Warning signs that suggest palpitations are abnormal?
Palpitations are abnormal if they are associated with chest heaviness, chest pain, uneasiness, sweating, weakness, giddiness, feeling of black out, fainting, nausea, vomiting, seizures.
Palpitations are more likely to be abnormal In people who have some existing heart disease and these patients should report to their doctor at the earliest.
What to do during palpitations?
Call for help. (If u are alone avoid driving, use a taxi or auto) Go to your nearest hospital/doctor and try to get an ECG during the palpitations. If you are helping someone having palpitations, if they faint, call for help, start CPR if they remain unresponsive and take them to the nearest hospita
Which doctor can treat palpitations?
Doctors who specialise in the treatment of palpitations are called Electrophysiologists.
They specialise in heart rhythm and are capable of performing a variety of complex tests to identify and treat different types of palpitations.
Which investigations are used to diagnose palpitations?
ECG - Taken during palpitations and when the patient is normal is a very helpful tool.
Holter - Externally applied recorder which continuously records heart rhythm for 24 hrs.
ELR - Extended looper recorder, is like holter, but it records rhythm for longer durations.
ILR - Internal loop recorde is attached within the body for recording rhythm for long duration.

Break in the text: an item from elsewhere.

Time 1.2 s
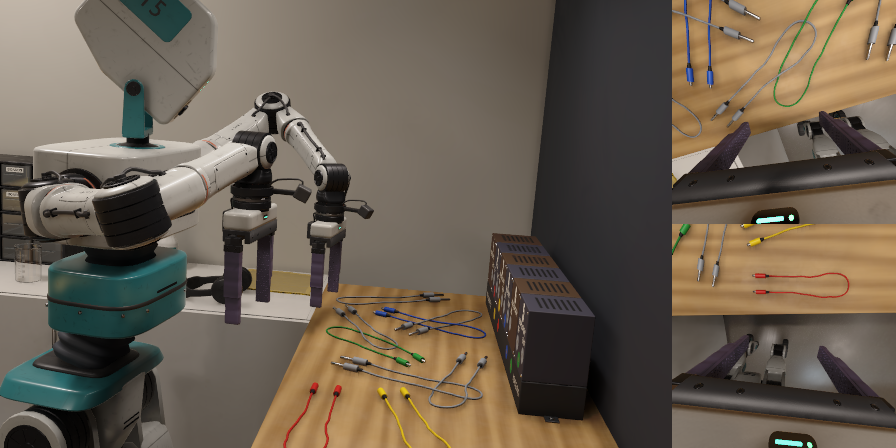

EPS - Electrophysiology study, is the most sure shot test to diagnose, identify and treat
What is EPS?
EPS stands for Electrophysiology study. By this test a trained electro-physiologist studies the conduction and formation system of heart beat, to understand the source, cause and type of palpitation.
It is a simple and safe procedure of 2-3 hours and can be done as a day care procedure (by admitting the patient for a few hours in hospital, with discharge on same day).
It requires fasting for 4 hrs, some standard blood investigations and is done with local anaesthesia and if required it can be combined with treatment like ablation in the same sitting.
In the procedure electro-physiologist take catheters into your heart to study and stimulate the palpitations and understand them. Once found they can use various techniques to stop the palpitations, the techniques are called Ablation.
What are the treatment options available for palpitations?
There are many options depending upon the nature of palpitations and condition of the patient -
Cardioversion - where either a drug or electric shock is given to stop palpitations immediately.
Ablations using many sophisticated computer softwares
Device Therapy like ICD (Internal cardiac defibrillator)
Combination of all the above therapies.
Your Electrophysiologist and you as a team can make a choice about the options that will be best for you.